Japan | Waarom smallcaps hier nu meer bieden dan bluechips
De Japanse beursindices Nikkei 225 en Topix zijn dit jaar met ruim 20% gestegen. Mogelijk wordt de Prime 150 over enkele jaren in één adem met dit tweetal genoemd. De index die maandag werd gelanceerd, wordt gevormd door de grootste en bekendste beursgenoteerde bedrijven uit het land. Voorbeelden van dergelijke bedrijven zijn Nintendo, Sony, Hitachi, Toyota en Nissan.
De introductie van de Prime 150 is een nieuw voorbeeld van de wijze waarop Japan Exchange Group de aandelenmarkt aantrekkelijker maakt voor met name buitenlandse beleggers.
Omgaan met bedrijfskapitaal
Eerder dit jaar riep het beursplatform ondernemingen al op om slimmer met bedrijfskapitaal om te springen. Die oproep was met name gericht aan bedrijven waarvan de beurswaarde lager ligt dan de boekwaarde. De boekwaarde is het bedrag waarvoor alle bezittingen van een bedrijf – zoals fabrieken, voorwaarden en de kaspositie – op de balans staan.
In het verleden was het niet ongebruikelijk dat een onderneming op de beurs minder waard was dan de bezittingen. De strategie van de legendarische waardebelegger Benjamin Graham was bijvoorbeeld al ingestoken op het kopen van sterk ondergewaardeerde maar toch goed lopende bedrijven, om vervolgens geduldig te wachten tot de beurskoers een betere weerspiegeling was van de werkelijke waarde.
In de westerse wereld is het tegenwoordig echter heel lastig om dit soort ondernemingen te vinden. De gemiddelde verhouding tussen beurs- en boekwaarde van de MSCI World Index ligt bijvoorbeeld op 2,82. Dat beeld is in Japan echter behoorlijk anders. Volgens het Britse fondsenhuis Schroders wordt maar liefst 53,2% van alle aandelen in de Topix verhandeld voor minder dan de boekwaarde.
Verandering
Als het aan de Japan Exchange Group ligt, komt daar dus snel verandering in. Het beursplatform riep bedrijven op om meer te investeren in onderzoek en ontwikkeling, de bouw van nieuwe productiefaciliteiten of om meer geld te delen met de aandeelhouders.

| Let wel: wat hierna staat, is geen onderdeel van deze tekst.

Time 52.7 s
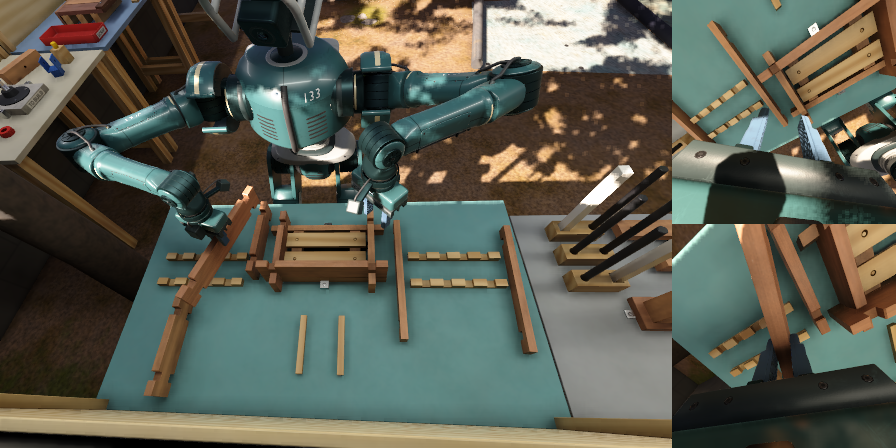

Voor dat laatste is vaak meer dan genoeg ruimte. Meer dan de helft van de ondernemingen op de Japanse beurs heeft meer kasgeld dan schulden. Zowel in Europa als in de Verenigde Staten is dat bij minder dan 20% van de ondernemingen het geval.
De koersreactie als een bedrijf dergelijke maatregelen aankondigt, liegt er bovendien niet om. Horlogefabrikant Citizen Watch Co zag de koers bijvoorbeeld binnen een maand met ruim 30% opveren, nadat de onderneming plannen had ontvouwd om 25,6% van de eigen aandelen in te kopen.
Nog meer koopredenen
Er zijn overigens meer redenen om Japanse aandelen een wat grotere plaats in de portefeuille te geven. De waardering is bijvoorbeeld aantrekkelijk. Dat geldt niet alleen voor de verhouding tussen koers en boekwaarde, maar ook voor de winst. Japanse aandelen worden verhandeld voor net iets minder dan 14 maal de verwachte winst. Voor de MSCI World Index is dat 16,2.
Daar komt bij dat Japan pas laat de covid-maatregelen heeft opgeschort, zodat het bedrijfsleven nu de wind in de rug heeft van de economische inhaalslag. Het zijn overigens vooral de kleinere, lokale ondernemingen die hiervan profiteren. In dit marktsegment zijn bovendien relatief heel veel bedrijven te vinden met een lage boekwaarde.
Beleggers die het valutarisico voor lief nemen, doen er dan ook verstandig aan om verder te kijken dan de grote exportbedrijven en eens te kijken welke Japanse smallcap-aandelen er in het schap liggen bij de eigen bank of broker (of bij een beleggingsfonds).